江陌动了动手指,把祁天的手机号码存了起来。

因为手机没有电,江陌下午没有再出门,晚上叫了酒店服务,吃完饭,玩了会手机游戏就洗澡睡觉了。

祁天回到家换鞋,扔了车钥匙在玄关的鞋柜上,进屋看见老爸正在客厅的书案边写字说:“爸,今天这么有兴致啊?”

“诶,儿子回来啦,快过来看看,我这几个字写得怎么样?”老爸停下笔,抬头带着炫耀的口吻招呼儿子过来看。

老妈在阳台上浇花,听到声音从阳台走进来说:“哎呦,你爸刚拉着我已经嘚瑟老半天了,我好不容易才脱身到阳台上浇会花,你这一回来可好,他又逮着人嘚瑟了。

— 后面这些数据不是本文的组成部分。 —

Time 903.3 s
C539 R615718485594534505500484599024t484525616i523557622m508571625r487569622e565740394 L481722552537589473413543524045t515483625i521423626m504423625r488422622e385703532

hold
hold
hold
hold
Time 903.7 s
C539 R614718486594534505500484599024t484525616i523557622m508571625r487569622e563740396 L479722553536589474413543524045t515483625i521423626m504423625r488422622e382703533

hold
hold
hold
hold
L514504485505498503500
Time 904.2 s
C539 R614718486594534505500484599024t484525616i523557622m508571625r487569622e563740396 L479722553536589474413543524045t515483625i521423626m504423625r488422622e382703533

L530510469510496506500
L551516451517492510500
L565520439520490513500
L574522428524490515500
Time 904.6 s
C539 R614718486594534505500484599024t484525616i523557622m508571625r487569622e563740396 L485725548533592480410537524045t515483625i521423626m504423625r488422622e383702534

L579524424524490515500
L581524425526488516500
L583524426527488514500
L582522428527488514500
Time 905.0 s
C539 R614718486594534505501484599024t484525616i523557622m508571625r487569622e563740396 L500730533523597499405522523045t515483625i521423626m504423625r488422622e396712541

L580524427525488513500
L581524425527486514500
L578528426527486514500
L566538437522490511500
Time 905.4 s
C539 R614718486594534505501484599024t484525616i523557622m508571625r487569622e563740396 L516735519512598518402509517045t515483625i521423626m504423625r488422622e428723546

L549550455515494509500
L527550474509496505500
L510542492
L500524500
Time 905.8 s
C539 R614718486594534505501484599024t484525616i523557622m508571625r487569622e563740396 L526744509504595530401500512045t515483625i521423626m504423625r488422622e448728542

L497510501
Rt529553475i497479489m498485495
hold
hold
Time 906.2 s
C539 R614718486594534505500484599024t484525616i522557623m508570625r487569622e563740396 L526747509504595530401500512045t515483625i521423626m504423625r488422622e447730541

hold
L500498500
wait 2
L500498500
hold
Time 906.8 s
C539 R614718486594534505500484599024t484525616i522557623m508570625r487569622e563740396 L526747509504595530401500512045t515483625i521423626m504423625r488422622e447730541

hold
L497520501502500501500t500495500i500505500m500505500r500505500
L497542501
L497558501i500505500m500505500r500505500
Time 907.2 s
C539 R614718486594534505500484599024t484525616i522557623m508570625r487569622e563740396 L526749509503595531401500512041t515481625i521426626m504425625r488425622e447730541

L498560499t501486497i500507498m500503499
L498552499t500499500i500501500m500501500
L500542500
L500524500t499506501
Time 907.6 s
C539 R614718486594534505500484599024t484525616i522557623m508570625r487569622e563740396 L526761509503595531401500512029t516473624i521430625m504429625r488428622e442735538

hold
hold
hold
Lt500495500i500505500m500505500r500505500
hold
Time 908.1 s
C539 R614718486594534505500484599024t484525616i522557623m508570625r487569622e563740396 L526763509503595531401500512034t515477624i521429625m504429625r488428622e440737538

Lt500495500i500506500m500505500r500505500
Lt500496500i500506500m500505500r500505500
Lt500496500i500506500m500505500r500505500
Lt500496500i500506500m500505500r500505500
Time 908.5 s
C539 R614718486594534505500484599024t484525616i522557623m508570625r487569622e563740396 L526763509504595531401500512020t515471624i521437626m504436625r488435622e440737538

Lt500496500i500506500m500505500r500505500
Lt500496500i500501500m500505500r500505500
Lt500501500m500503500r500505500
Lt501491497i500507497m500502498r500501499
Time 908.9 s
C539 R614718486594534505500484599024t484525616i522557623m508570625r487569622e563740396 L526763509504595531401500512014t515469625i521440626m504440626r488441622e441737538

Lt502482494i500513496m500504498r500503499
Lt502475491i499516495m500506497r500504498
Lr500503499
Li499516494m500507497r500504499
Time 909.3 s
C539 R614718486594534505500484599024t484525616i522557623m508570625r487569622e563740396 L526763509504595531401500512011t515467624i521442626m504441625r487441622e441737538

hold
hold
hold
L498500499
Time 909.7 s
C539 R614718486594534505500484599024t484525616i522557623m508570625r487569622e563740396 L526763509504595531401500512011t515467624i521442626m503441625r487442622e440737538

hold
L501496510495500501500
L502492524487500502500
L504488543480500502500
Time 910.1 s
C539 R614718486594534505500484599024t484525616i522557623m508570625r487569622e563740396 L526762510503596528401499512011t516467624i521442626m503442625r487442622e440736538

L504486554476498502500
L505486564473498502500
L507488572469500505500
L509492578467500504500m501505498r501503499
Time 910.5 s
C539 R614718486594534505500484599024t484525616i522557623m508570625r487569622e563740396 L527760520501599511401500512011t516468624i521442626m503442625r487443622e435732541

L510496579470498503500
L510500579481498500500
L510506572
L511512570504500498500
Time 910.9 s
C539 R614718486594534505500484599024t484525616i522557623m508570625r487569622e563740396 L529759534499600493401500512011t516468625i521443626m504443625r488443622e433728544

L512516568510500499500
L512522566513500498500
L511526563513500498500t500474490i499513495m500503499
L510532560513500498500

”老妈放下水壶,去洗手池边洗了洗手。

“不错呀,爸,宝刀未老,果然还得是H市毛体书法家协会荣誉副会长您呀!”祁天走到书案边看了看老爸写的字说,老爸写的这几个草书,写得秀劲流畅,如高山流水,飞流直下,祁天想。

“诶~,说什么嘚瑟,把我讲得跟个小孩子似的,”老爸压不住嘴角地笑了笑说,“还得再多练练,平时上课忙,也就放假能有时间好好写写字,来,儿子,你写几个我看看有没有退步。”老爸走到一边把位置让给祁天说。

祁天走过来重新铺了纸,提起笔蘸了蘸墨思索了一下,下笔写了几个字。

“哈哈哈——不错,我儿子就是我儿子,一点也不比我差,哈哈哈——”老爸站在一边笑得很骄傲。

“哪有你这样夸自己儿子的?是夸儿子还是夸自己呢?”老妈泡了一壶茶端过来放在了茶案上,给父子俩一人倒了一杯茶说。

祁天笑了笑接过茶喝了一口,点评道:“嗯,这碧螺春味道可以。”

老爸喝了一口茶笑着说:“是你崔叔上次拿过来的,哎~,老婆,前两天咱们买的那几饼岩茶,你帮我准备准备,明天我去找他下棋的时候,带过去一些也给他尝尝。”

老妈拍了拍茶案旁边桌子上的一个纸袋说:“早准备好了,你明天记得拿。”

“好嘞,还是我老婆贤惠,得妻若此,夫复何求啊!”老爸乐呵呵地笑着说。

老妈轻轻地拍了一下老爸说:“在儿子面前,你还这么没个正经。”

祁天笑着看老爸老妈打趣,喝完茶跟老爸老妈打完招呼回了房间。